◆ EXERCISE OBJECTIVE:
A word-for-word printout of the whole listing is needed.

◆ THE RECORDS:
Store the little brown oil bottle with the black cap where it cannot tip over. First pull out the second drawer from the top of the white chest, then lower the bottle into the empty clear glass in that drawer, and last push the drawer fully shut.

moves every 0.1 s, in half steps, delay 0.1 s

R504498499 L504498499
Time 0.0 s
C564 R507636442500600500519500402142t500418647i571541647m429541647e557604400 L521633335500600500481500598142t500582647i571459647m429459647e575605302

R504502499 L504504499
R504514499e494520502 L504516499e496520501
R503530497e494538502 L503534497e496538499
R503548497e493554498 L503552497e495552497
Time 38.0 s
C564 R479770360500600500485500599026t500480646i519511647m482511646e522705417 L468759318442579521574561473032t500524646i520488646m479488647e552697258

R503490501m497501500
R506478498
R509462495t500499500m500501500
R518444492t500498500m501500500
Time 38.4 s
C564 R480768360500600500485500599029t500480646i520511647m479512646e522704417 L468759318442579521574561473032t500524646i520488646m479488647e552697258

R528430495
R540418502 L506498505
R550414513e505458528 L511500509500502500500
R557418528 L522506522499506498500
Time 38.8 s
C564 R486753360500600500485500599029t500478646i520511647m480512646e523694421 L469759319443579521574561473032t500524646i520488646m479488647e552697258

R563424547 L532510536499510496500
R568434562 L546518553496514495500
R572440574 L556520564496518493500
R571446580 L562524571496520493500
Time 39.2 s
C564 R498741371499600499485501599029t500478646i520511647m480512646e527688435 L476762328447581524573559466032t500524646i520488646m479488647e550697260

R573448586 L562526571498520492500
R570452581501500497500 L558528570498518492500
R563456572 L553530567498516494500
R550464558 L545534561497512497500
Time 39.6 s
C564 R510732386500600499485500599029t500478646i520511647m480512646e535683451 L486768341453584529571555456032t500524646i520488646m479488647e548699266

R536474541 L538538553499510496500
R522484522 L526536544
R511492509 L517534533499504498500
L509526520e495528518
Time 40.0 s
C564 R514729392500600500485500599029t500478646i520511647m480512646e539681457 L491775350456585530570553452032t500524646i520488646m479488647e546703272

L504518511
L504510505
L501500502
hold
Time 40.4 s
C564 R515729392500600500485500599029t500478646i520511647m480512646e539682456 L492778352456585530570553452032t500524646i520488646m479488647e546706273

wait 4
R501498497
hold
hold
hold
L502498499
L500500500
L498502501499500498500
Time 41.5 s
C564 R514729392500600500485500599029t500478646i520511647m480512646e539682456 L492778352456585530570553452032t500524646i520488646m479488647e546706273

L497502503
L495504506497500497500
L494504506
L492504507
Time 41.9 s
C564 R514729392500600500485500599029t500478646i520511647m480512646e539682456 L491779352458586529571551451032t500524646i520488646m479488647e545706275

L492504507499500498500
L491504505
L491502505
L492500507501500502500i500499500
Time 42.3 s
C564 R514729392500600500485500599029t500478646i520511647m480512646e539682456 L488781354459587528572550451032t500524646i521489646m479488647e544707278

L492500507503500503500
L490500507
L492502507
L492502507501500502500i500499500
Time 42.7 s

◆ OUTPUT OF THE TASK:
Store the little brown oil bottle with the black cap where it cannot tip over. First pull out the second drawer from the top of the white chest, then lower the bottle into the empty clear glass in that drawer, and last push the drawer fully shut.

moves every 0.1 s, in half steps, delay 0.1 s

R504498499 L504498499
Time 0.0 s
C564 R507636442500600500519500402142t500418647i571541647m429541647e557604400 L521633335500600500481500598142t500582647i571459647m429459647e575605302

R504502499 L504504499
R504514499e494520502 L504516499e496520501
R503530497e494538502 L503534497e496538499
R503548497e493554498 L503552497e495552497
Time 38.0 s
C564 R479770360500600500485500599026t500480646i519511647m482511646e522705417 L468759318442579521574561473032t500524646i520488646m479488647e552697258

R503490501m497501500
R506478498
R509462495t500499500m500501500
R518444492t500498500m501500500
Time 38.4 s
C564 R480768360500600500485500599029t500480646i520511647m479512646e522704417 L468759318442579521574561473032t500524646i520488646m479488647e552697258

R528430495
R540418502 L506498505
R550414513e505458528 L511500509500502500500
R557418528 L522506522499506498500
Time 38.8 s
C564 R486753360500600500485500599029t500478646i520511647m480512646e523694421 L469759319443579521574561473032t500524646i520488646m479488647e552697258

R563424547 L532510536499510496500
R568434562 L546518553496514495500
R572440574 L556520564496518493500
R571446580 L562524571496520493500
Time 39.2 s
C564 R498741371499600499485501599029t500478646i520511647m480512646e527688435 L476762328447581524573559466032t500524646i520488646m479488647e550697260

R573448586 L562526571498520492500
R570452581501500497500 L558528570498518492500
R563456572 L553530567498516494500
R550464558 L545534561497512497500
Time 39.6 s
C564 R510732386500600499485500599029t500478646i520511647m480512646e535683451 L486768341453584529571555456032t500524646i520488646m479488647e548699266

R536474541 L538538553499510496500
R522484522 L526536544
R511492509 L517534533499504498500
L509526520e495528518
Time 40.0 s
C564 R514729392500600500485500599029t500478646i520511647m480512646e539681457 L491775350456585530570553452032t500524646i520488646m479488647e546703272

L504518511
L504510505
L501500502
hold
Time 40.4 s
C564 R515729392500600500485500599029t500478646i520511647m480512646e539682456 L492778352456585530570553452032t500524646i520488646m479488647e546706273

wait 4
R501498497
hold
hold
hold
L502498499
L500500500
L498502501499500498500
Time 41.5 s
C564 R514729392500600500485500599029t500478646i520511647m480512646e539682456 L492778352456585530570553452032t500524646i520488646m479488647e546706273

L497502503
L495504506497500497500
L494504506
L492504507
Time 41.9 s
C564 R514729392500600500485500599029t500478646i520511647m480512646e539682456 L491779352458586529571551451032t500524646i520488646m479488647e545706275

L492504507499500498500
L491504505
L491502505
L492500507501500502500i500499500
Time 42.3 s
C564 R514729392500600500485500599029t500478646i520511647m480512646e539682456 L488781354459587528572550451032t500524646i521489646m479488647e544707278

L492500507503500503500
L490500507
L492502507
L492502507501500502500i500499500
Time 42.7 s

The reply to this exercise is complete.